Regardée avec une certaine distance (distance de toute façon entretenue par la mise en scène très théâtrale tel qu’en témoignent les multiples regards caméra de Saturnin Fabre), cette pochade peut parfois s’avérer amusante.

Caprices (Léo Joannon, 1941)

Chaque Saint-Sylvestre, un riche excentrique a l’habitude de payer un luxueux réveillon à une jeune fille du peuple. Cette année, il est tombé sur une aspirante comédienne bien décidée à profiter de l’occasion…

Produite par la Continental, Caprices est une comédie légère et charmante. Comme dans les comédies américaines, l’histoire tire son intérêt du jeu, du flou qu’il y a entre les manipulations des personnages entre eux et la réalité de leurs caractères et sentiments. Danielle Darrieux est délicieuse.
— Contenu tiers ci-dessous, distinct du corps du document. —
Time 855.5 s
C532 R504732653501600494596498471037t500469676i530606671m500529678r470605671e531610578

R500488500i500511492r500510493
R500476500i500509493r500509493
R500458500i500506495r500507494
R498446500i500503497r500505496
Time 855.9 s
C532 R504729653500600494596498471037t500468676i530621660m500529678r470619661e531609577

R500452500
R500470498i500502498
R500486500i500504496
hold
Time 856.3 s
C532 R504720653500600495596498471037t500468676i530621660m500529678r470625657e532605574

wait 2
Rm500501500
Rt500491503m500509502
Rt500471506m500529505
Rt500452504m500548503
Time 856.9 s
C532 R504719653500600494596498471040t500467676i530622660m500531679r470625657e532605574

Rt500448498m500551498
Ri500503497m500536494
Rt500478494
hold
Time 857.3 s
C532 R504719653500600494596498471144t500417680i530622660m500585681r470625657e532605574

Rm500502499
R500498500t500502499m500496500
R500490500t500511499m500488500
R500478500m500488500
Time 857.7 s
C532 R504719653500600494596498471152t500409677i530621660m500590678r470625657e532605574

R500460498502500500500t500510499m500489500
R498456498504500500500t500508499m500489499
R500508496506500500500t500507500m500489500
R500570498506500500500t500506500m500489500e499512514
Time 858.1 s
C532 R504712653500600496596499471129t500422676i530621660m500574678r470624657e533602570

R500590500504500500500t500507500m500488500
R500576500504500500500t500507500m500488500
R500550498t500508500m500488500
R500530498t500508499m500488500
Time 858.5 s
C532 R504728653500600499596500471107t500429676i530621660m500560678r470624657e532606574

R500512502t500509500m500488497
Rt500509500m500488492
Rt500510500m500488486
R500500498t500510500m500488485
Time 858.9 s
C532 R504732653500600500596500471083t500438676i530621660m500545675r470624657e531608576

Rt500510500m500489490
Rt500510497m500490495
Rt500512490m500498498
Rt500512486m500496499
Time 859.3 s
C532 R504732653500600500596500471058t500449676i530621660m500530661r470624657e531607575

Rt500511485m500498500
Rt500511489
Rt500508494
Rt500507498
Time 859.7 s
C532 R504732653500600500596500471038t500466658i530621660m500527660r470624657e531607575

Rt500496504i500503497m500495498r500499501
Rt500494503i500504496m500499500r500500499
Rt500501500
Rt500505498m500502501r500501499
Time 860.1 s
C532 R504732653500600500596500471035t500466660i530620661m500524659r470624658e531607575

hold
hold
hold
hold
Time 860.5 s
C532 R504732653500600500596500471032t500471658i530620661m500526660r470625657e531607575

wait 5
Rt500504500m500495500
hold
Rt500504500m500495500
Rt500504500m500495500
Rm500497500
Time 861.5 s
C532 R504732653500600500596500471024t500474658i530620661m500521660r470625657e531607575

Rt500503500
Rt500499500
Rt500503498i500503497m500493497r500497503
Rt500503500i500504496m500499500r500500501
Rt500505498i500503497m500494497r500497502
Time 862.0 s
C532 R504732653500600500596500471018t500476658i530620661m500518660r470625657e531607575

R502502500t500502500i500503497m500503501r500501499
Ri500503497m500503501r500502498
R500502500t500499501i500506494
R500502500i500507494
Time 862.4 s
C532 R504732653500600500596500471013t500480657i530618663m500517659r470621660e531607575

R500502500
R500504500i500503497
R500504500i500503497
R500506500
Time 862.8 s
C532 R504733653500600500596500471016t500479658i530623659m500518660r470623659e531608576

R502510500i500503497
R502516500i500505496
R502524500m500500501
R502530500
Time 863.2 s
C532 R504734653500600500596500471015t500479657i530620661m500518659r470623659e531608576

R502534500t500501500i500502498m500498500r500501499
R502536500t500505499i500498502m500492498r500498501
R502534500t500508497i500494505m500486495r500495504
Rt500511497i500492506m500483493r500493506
Ne manquait que quelques gags supplémentaires, quelques trouvailles de mise en scène, une caractérisation moins appuyée de certains personnages secondaires, bref un cinéaste plus inspiré que le méritant Joannon pour faire de Caprices un chef d’oeuvre du genre. En l’état, c’est un film tout à fait plaisant.

En présence d’un clown (Ingmar Bergman, 1997)

Dans les années 20, un ingénieur interné en hôpital psychiatrique et féru de Schubert invente le cinéma parlant.

Arrivé en fin de carrière, Ingmar Bergman ne se préoccupe plus guère d’inscrire ses éternelles obsessions (la mort, le sexe, le théâtre, l’absence de Dieu tout ça) dans une quelconque réalité. En présence d’un clown est peut-être son film le plus décharné, le plus cru. Le problème est qu’une abstraction aussi prononcée anesthésie complètement le film. Heureusement, son ultime ultime film, Saraband, allait être d’un tout autre acabit.

Pension d’artistes (Stage door, Gregory La Cava, 1937)

Chronique d’une pension de comédiennes.

Contrairement à d’autres réalisateurs de l’époque, Gregory La Cava n’a pas débuté au théâtre et pourtant ce film est très théâtral. Très écrit, Pension d’artistes repose sur ses dialogues plus que sur sa mise en scène peu dynamique. L’acuité du regard sur un large panel de femmes qui agitent leurs rancoeurs et leurs espoirs dans un espace clos rappelle George Cukor. D’autant que, de Katharine Hepburn à Ginger Rogers, l’interprétation est éblouissante. L’humour est acerbe, les nombreuses répliques cinglantes montrent la dureté du métier d’actrice. Ce qui n’empêche pas, ici et là, l’émergence d’une certaine tristesse. C’est du cinéma brillant mais calculé de bout en bout.

Paris nous appartient (Jacques Rivette, 1961)

De jeunes parisiens s’interrogent sur une conspiration et montent une pièce de théâtre.

L’intrigue est confuse et sans intérêt, l’absence de moyens criante, la mise en scène inexistante, le film long comme un jour sans pain. En voilà un qui aurait mieux fait de rester critique.